Walls encounters two ghost hunters, Kris and Casey, who explain they are from 2015 and investigating the 1999 clinic bombing. They ask Walls to discover Daniel's conspirator. Daniel reveals he was a member of Walls' parents' congregation but broke away when they adopted a more loving and inclusive message. Enraged at their perceived heresy, Daniel bombed their church. As the ghost hunters flee, Walls captures Daniel and tortures him for the name of his conspirator, to Casey's shock. Before she leaves, Walls gives his recovered glasses to Casey, who returns them to his wife, Hannah. On the news, Hannah is relieved to see that Daniel's conspirator has finally been caught.

== Cast ==
- Clayne Crawford as Ben Walls
- Ethan Embry as Daniel
- Mykelti Williamson as Captain Miller
- Gary Grubbs as Peter Grayson
- Chelsea Bruland as Nurse
- Catalina Soto-Aguilar as Casey
- Casey Myers as Kris
- Laura Cayouette as Ester
- Alyshia Ochse as Hannah Walls
- Philip Fornah as Jude
- Mike Kimmel as Isaac

== Production ==
Daniel's cult was based on the Army of God, a Christian terrorist organization headquartered in Alabama, where writer-director Drew Hall grew up. Hall initially planned to release two different versions of the film, which would converge to tell a whole story, one from Walls' point of view and another from the ghost hunters. This was abandoned, and the ghost hunter footage was integrated into Walls' story. Shooting took place at an abandoned hospital in Mobile, Alabama.

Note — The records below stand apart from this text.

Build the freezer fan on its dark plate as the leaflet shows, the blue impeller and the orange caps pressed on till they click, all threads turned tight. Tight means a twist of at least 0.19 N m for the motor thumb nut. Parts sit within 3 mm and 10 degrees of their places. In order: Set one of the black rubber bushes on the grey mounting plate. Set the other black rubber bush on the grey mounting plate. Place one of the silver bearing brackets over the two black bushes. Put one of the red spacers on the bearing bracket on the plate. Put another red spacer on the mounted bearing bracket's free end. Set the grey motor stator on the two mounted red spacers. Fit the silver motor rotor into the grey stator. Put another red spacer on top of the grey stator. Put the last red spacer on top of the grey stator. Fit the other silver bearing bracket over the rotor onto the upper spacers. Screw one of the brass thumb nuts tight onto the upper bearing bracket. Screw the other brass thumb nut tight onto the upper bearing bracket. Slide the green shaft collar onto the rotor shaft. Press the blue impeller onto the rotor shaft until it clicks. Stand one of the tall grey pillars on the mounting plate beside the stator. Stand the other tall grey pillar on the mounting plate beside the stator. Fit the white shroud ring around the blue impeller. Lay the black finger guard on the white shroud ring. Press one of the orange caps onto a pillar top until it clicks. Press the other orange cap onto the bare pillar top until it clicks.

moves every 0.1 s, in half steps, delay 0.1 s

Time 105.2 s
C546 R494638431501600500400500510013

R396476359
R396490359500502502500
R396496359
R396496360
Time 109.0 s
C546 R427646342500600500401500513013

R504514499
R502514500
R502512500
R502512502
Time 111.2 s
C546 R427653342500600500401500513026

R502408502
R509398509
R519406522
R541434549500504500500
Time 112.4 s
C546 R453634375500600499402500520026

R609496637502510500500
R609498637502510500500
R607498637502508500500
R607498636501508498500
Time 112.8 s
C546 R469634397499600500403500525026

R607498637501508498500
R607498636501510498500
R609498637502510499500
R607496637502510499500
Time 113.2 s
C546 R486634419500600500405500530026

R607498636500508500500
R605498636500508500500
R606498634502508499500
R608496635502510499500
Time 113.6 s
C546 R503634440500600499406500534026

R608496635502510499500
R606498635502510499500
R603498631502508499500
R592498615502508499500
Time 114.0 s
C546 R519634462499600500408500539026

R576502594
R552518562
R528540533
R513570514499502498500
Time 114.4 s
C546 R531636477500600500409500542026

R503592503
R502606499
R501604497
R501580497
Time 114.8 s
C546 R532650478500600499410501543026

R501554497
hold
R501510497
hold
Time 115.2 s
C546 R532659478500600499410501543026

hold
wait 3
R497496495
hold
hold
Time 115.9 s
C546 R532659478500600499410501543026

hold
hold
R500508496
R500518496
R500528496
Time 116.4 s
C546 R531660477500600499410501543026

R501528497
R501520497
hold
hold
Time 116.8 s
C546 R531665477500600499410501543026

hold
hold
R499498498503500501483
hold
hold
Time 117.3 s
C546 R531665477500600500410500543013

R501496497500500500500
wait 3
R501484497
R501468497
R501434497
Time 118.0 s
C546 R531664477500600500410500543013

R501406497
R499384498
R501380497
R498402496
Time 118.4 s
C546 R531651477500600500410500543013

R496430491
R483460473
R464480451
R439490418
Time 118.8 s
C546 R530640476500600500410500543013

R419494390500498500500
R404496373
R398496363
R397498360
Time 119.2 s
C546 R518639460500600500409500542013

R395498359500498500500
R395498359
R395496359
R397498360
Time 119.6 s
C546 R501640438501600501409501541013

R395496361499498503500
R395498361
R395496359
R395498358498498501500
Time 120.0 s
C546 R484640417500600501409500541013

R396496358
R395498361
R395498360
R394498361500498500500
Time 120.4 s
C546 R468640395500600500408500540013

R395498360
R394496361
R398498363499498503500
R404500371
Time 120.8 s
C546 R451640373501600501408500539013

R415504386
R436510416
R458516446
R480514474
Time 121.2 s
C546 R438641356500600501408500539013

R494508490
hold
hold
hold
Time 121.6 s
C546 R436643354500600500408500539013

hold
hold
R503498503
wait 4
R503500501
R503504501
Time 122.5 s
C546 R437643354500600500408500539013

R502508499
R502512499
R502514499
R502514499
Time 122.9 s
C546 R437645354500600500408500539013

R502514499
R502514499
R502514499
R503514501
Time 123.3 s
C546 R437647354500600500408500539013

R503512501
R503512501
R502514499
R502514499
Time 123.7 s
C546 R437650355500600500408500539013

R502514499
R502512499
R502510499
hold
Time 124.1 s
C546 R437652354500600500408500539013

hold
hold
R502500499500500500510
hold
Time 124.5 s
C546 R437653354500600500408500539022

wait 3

Hall described the film's theme as finding redemption through grace, instead of seeking revenge.

== Release ==
Convergence premiered at the FirstGlance Film Festival on April 26, 2015. Dark Sky Films gave it a limited release in the United States on February 5, 2016. Four days later, it was released digitally and on home video.

== Reception ==
Though he complimented the acting, directing, and production design, Frank Scheck of The Hollywood Reporter said the story is too complex and difficult for audiences to understand. Pete Vonder Haar of The Village Voice wrote that the film keeps audiences unbalanced, which is good for a supernatural horror film, but the explanations highlight the story's weaknesses. Shawn Macomber of Fangoria rated it 3/4 stars and wrote that it "rather brilliantly conjures up a thought-provoking, at times quite unsettling vision of one (seemingly) forsaken corner of this post-death persistence". Matt Boiselle of Dread Central rated it 4/5 stars and called it "a fun film that will give you the chills as well as make your minds work a little overtime". Mark L. Miller of Ain't It Cool News wrote, "Convergence is a wild ride of a film that may not be successful in all of its beats, but I left this movie more impressed with the way it all plays out than I thought I would."

Convergence won Best Film and Best of the Fest at the FirstGlance Film Festival.